Des fonctionnaires de la Seine-Maritime et de l’Allier, spécialistes en voiries et aménagements routiers ont ensuite exposés un nouveau dispositif « fusible », également nommés « support fragilisés ». Il s’agit d’un système permettant à un poteau de se coucher à la suite d’un choc avec un véhicule (VL ou PL) sans générer de sur-accident (longues explications sur les angles d’impact). Le système est déjà utilisé dans les pays scandinaves, mais pas encore chez nous en raison de l’absence légale d’homologation. Néanmoins, les techniciens du 76 et du 03 sont déjà en train de les concevoir, de les faire tester, voire même d’en installer. Et la sécurité des motards, dans tout ça ? Et bien les spécialistes des infrastructures routières nous ont répondu que l’utilisation de ces « dispositifs fusibles » permettent de se passer des glissières de sécurité, sachant que la première fonction de ces glissières que nous dénonçons depuis des décennies consiste justement à éviter que des véhicules (toujours non moto) n’aillent s’enrouler autour de ces poteaux… Mouais…

ffmc_barriere.jpg Nous avons repris la main pour dénoncer l’insuffisance des écrans de protection (doublement des rails) sur l’ensemble du réseau routier. Un représentant du syndicat des équipements de la route à précisé que sur 12 000 km de routes nationales « non concédés » (c’est-à-dire non passées sous la responsabilité des conseil généraux), le doublement des rails ne concerne que 475 km du réseau. Nous avons aussi déploré la prolifération des poteaux en tous genres au bord des routes. Là-dessus, les fonctionnaires chargés des aménagements routiers dénoncent « le sandwich réglementaire » qui permet aux différents services administratifs de « marquer leur territoire en implantant leurs propres équipements ». Puis, nous avons discuté des notions de « partage de la route » en revenant sur le problème de la circulation inter-files, insistant sur les nuances entre « circuler à vitesse raisonnable entre les files » des voiries type « rapides » inter-urbaines quand elles sont congestionnées et « remonter des files » en ville dans le cas d’une circulation arrêtée. La question de « la tolérance » sur cette pratique est donc revenue à l’ordre du jour, ce qui a permis à la FFMC de préciser qu’il ne s’agissait plus de discuter d’une tolérance, mais bien de réfléchir à l’aménagement et à l’évolution du Code de la route.

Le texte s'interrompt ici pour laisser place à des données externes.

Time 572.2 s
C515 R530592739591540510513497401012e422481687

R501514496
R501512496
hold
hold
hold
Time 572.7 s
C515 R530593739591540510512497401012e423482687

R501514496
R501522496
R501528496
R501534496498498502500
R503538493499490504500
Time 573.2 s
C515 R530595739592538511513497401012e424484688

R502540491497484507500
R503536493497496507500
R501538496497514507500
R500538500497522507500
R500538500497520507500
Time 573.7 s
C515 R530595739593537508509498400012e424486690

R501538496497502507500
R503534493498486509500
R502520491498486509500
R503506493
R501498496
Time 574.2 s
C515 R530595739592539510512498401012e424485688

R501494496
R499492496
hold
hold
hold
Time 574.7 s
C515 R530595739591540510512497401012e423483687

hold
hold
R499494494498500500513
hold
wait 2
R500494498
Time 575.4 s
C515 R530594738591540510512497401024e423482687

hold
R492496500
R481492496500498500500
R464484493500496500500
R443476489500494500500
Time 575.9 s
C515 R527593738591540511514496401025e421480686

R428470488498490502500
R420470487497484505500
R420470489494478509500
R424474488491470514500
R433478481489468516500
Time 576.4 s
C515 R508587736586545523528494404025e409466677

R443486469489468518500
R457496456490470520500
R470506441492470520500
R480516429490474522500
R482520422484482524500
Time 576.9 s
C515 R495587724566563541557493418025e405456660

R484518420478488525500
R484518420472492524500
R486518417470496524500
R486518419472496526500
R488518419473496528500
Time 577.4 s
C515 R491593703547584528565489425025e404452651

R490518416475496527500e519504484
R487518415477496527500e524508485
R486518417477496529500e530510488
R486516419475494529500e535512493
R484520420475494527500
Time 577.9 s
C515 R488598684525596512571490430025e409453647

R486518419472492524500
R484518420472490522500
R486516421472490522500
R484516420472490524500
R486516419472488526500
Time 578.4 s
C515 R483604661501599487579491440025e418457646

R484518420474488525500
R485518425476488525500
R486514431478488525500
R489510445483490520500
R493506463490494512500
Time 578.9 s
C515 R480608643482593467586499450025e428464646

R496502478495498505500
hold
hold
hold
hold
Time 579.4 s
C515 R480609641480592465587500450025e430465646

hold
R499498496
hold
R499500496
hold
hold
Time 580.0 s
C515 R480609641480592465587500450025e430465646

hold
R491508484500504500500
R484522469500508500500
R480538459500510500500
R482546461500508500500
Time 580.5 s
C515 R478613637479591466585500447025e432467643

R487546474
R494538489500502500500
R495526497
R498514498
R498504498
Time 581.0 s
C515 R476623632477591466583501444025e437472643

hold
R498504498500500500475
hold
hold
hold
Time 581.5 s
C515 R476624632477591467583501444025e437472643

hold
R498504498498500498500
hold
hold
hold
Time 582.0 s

La prochaine réunion du groupe « infrastructures et partage de la route » se réunira le 1er octobre et portera sur les règles de circulation (notamment circulation interfiles).




Etaient présents : FFMC, FFM, AMDM, GEMA, Axa-Club 14, FNCRM (Fédération nationale du commerce et de la réparation du cycle et motocycle, La Prévention routière, Setra, Certu (Centre d’études réseaux transports urbanisme) CETE (Centre d’études techniques de l’Equipement) de Lyon et de l’Allier et de la Seine-Maritime, le Syndicat des équipement de la route, Préfecture de police (Paris), La Prévention Routière, CG 92, CG 03, la Ville de Paris, Société française des autoroute, ministère de l’Ecologie et de l’aménagement du territoire, DSCR.